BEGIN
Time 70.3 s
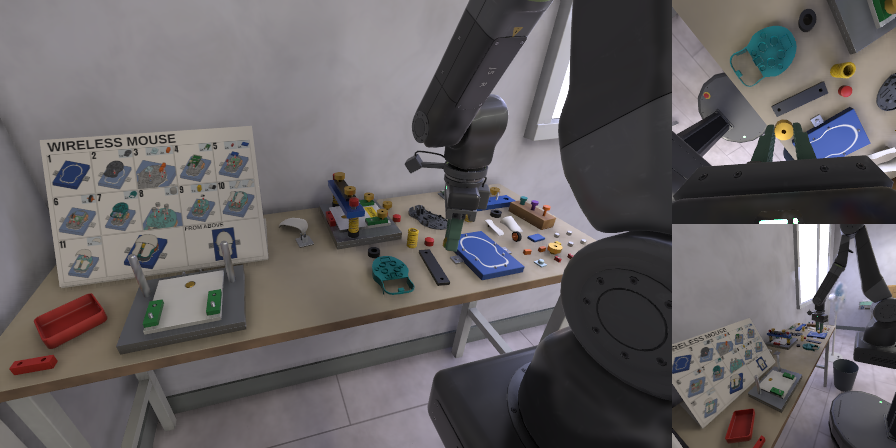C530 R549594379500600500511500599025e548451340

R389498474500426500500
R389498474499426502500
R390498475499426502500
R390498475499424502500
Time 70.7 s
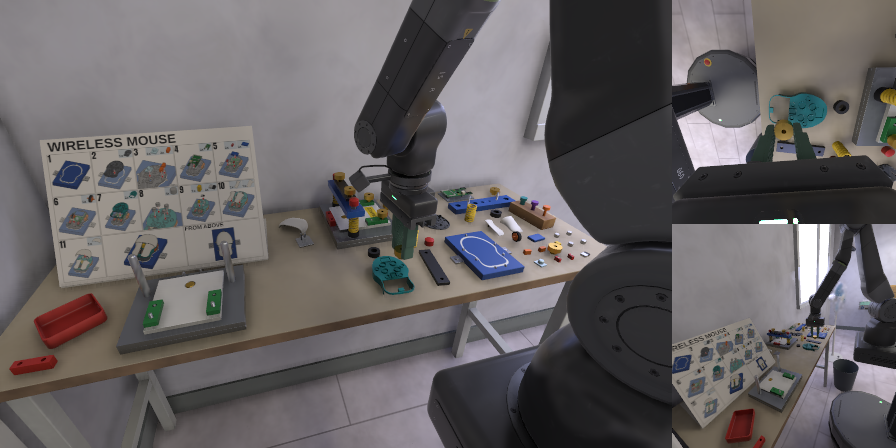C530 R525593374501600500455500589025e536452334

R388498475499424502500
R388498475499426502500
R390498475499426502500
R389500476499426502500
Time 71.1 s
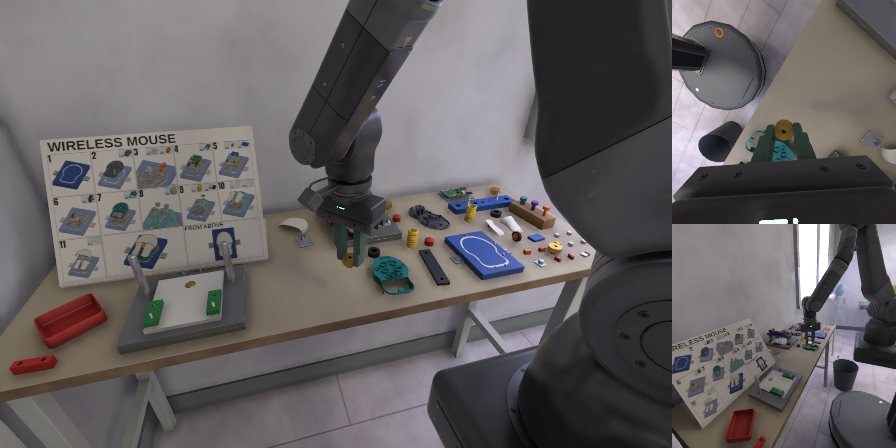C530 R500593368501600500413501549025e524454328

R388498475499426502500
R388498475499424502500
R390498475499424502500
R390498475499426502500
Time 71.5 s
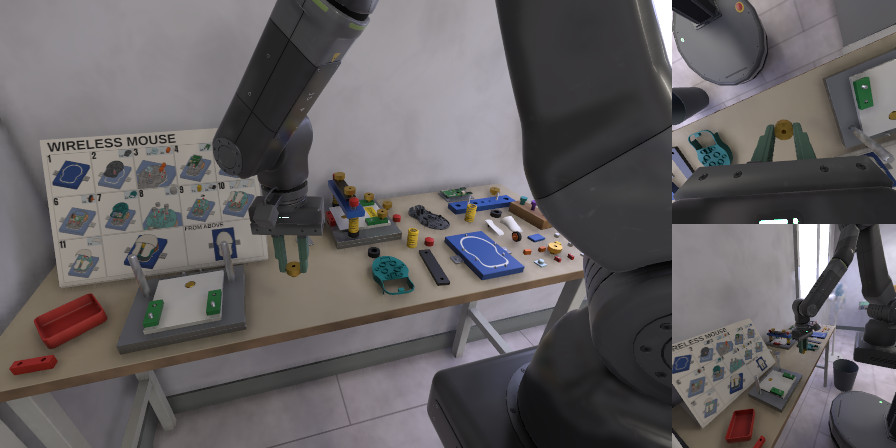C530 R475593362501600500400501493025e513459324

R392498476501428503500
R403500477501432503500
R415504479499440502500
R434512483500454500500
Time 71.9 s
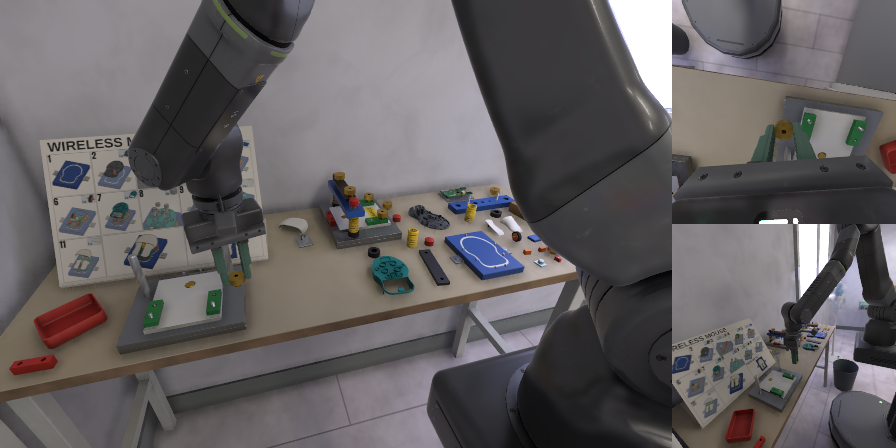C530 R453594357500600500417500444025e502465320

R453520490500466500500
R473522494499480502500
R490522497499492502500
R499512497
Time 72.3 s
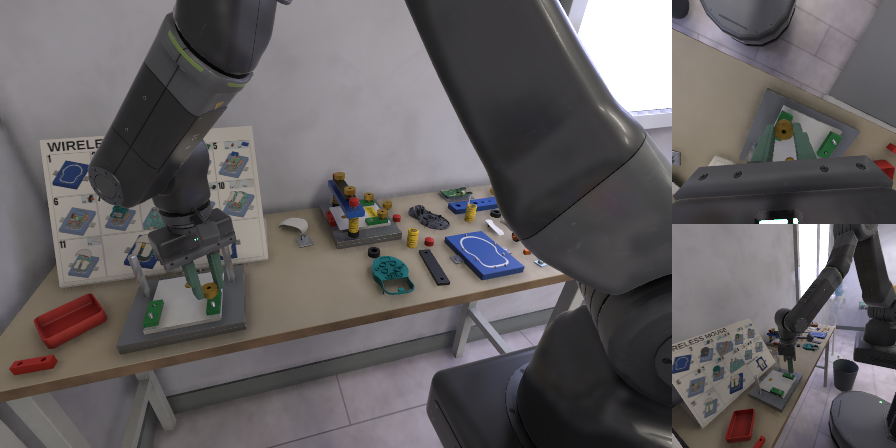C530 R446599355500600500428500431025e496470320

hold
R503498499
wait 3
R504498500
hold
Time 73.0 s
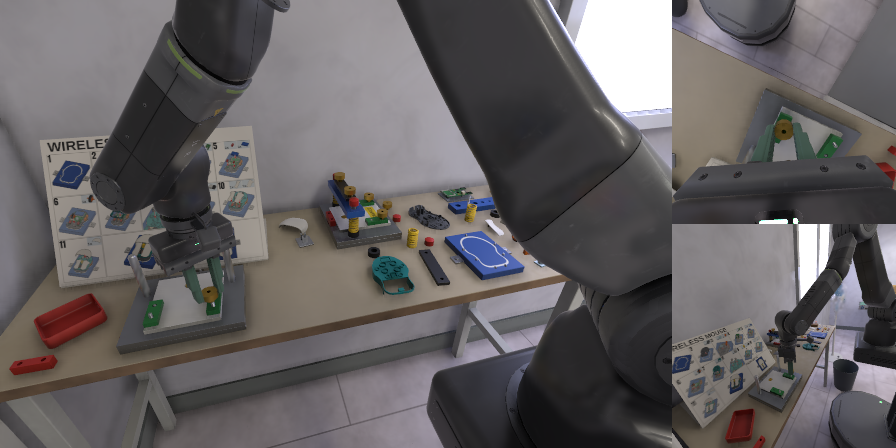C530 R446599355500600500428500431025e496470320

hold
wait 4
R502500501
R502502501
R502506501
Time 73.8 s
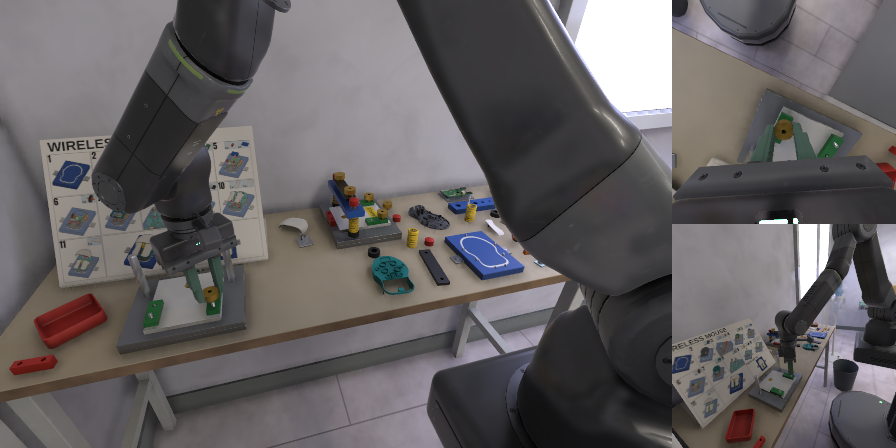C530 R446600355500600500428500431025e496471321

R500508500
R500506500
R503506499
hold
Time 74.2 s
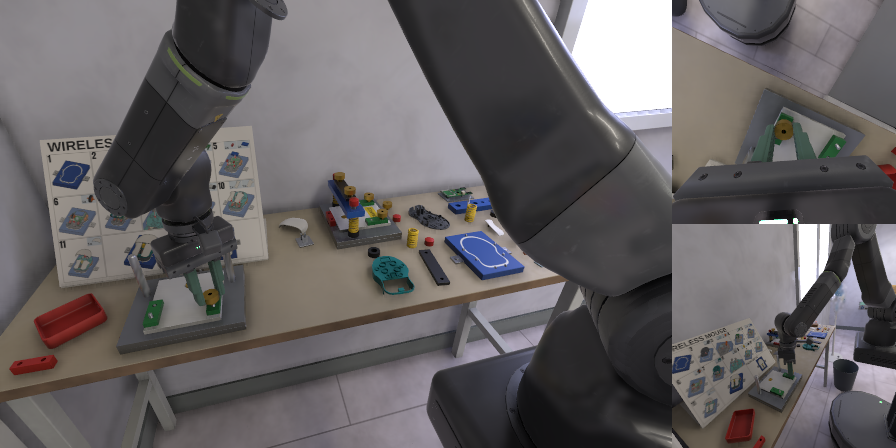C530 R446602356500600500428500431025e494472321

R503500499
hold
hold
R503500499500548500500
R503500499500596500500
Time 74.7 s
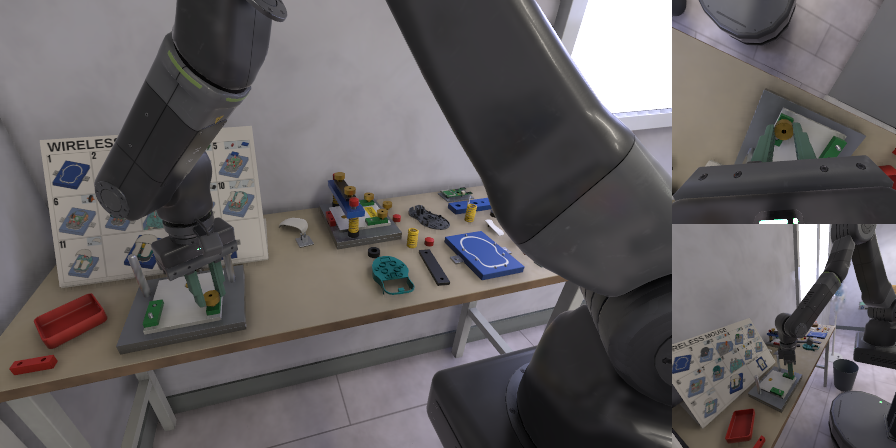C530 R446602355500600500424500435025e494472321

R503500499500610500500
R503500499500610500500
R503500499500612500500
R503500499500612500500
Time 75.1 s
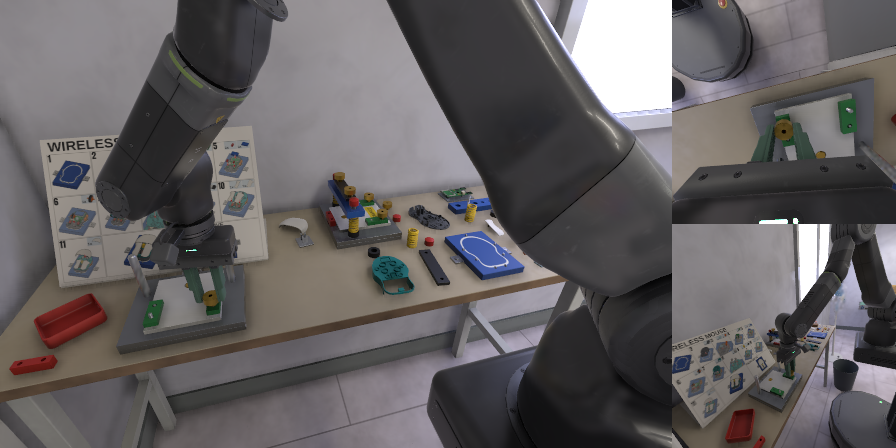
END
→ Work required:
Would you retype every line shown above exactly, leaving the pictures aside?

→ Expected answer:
Time 70.3 s
C530 R549594379500600500511500599025e548451340

R389498474500426500500
R389498474499426502500
R390498475499426502500
R390498475499424502500
Time 70.7 s
C530 R525593374501600500455500589025e536452334

R388498475499424502500
R388498475499426502500
R390498475499426502500
R389500476499426502500
Time 71.1 s
C530 R500593368501600500413501549025e524454328

R388498475499426502500
R388498475499424502500
R390498475499424502500
R390498475499426502500
Time 71.5 s
C530 R475593362501600500400501493025e513459324

R392498476501428503500
R403500477501432503500
R415504479499440502500
R434512483500454500500
Time 71.9 s
C530 R453594357500600500417500444025e502465320

R453520490500466500500
R473522494499480502500
R490522497499492502500
R499512497
Time 72.3 s
C530 R446599355500600500428500431025e496470320

hold
R503498499
wait 3
R504498500
hold
Time 73.0 s
C530 R446599355500600500428500431025e496470320

hold
wait 4
R502500501
R502502501
R502506501
Time 73.8 s
C530 R446600355500600500428500431025e496471321

R500508500
R500506500
R503506499
hold
Time 74.2 s
C530 R446602356500600500428500431025e494472321

R503500499
hold
hold
R503500499500548500500
R503500499500596500500
Time 74.7 s
C530 R446602355500600500424500435025e494472321

R503500499500610500500
R503500499500610500500
R503500499500612500500
R503500499500612500500
Time 75.1 s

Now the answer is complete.